Tseng Mu-Ruei, Vyas Kathan, Das Anurag, Quamer Waris, Dave Darpit, Erranguntla Madhav, Villegas Carolina, DeSalvo Daniel, McKay Siripoom, Cote Gerard, Gutierrez-Osuna Ricardo
Department of Computer Science and Engineering, Texas A&M University, College Station, TX, USA.
Department of Industrial and Systems Engineering, Texas A&M University, College Station, TX, USA.
J Diabetes Sci Technol. 2025 Feb 25:19322968251319347. doi: 10.1177/19322968251319347.
Current methods to detect hypoglycemia in type 1 diabetes (T1D) require invasive sensors (ie, continuous glucose monitors, CGMs) that generally have low accuracy in the hypoglycemic range. A forward-looking alternative is to monitor physiological changes induced by hypoglycemia that can be measured non-invasively using, eg, electrocardiography (ECG). However, current methods require extraction of fiduciary points in the ECG signal (eg, to estimate QT interval), which is challenging in ambulatory settings.

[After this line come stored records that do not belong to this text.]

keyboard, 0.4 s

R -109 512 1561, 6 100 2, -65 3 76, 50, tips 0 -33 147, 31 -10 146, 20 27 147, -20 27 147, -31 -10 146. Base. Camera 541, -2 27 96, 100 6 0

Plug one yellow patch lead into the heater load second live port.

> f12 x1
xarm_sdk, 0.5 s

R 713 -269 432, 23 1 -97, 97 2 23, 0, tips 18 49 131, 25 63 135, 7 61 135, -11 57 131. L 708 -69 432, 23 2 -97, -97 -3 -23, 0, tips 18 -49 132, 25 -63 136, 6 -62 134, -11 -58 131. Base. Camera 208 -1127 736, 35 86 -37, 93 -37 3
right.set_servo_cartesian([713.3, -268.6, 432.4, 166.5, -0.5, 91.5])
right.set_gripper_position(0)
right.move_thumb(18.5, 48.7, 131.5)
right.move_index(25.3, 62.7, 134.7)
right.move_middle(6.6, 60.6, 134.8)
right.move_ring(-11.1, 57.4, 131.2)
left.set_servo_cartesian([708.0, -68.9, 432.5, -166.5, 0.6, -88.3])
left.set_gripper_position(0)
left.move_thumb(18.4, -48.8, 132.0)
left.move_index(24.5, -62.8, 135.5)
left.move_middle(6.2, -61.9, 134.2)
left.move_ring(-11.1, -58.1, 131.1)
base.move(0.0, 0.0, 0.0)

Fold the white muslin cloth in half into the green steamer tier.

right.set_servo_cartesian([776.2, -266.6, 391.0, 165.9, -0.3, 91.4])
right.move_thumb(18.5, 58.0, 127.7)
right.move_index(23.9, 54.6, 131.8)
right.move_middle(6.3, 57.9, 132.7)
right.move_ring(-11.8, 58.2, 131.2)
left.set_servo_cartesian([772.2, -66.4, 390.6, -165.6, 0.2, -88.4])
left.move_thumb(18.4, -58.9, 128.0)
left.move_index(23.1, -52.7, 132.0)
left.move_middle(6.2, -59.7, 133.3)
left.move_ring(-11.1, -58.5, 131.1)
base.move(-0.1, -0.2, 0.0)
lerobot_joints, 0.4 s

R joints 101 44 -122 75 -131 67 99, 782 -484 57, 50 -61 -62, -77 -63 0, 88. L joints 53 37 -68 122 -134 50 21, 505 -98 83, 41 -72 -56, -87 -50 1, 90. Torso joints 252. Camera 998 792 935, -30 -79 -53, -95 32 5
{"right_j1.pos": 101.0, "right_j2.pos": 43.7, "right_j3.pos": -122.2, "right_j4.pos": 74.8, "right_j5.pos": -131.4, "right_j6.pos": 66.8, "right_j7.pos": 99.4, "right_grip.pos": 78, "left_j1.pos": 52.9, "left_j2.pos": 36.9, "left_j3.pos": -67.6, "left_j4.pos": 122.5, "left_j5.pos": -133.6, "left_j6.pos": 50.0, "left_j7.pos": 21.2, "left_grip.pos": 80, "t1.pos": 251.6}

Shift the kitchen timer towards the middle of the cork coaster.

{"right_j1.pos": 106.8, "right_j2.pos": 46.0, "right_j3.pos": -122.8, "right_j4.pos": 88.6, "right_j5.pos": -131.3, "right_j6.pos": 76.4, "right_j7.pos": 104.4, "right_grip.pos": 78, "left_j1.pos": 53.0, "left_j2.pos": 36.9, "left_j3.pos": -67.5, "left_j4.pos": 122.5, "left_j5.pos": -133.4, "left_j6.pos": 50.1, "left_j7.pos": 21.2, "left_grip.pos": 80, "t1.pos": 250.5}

To address this issue, we present a machine-learning model that uses (1) convolutional neural networks (CNNs) to extract morphological information from raw ECG signals without the need to identify fiduciary points and (2) ensemble learning to aggregate predictions from multiple ECG beats. We evaluate the model on an experimental data set that contains ECG and CGM recordings over a period of 14 days from ten participants with T1D. We consider two testing scenarios, one that divides ECG data according to CGM readings (CGM-split) and another that divides ECG data on a day-to-day basis (day-split).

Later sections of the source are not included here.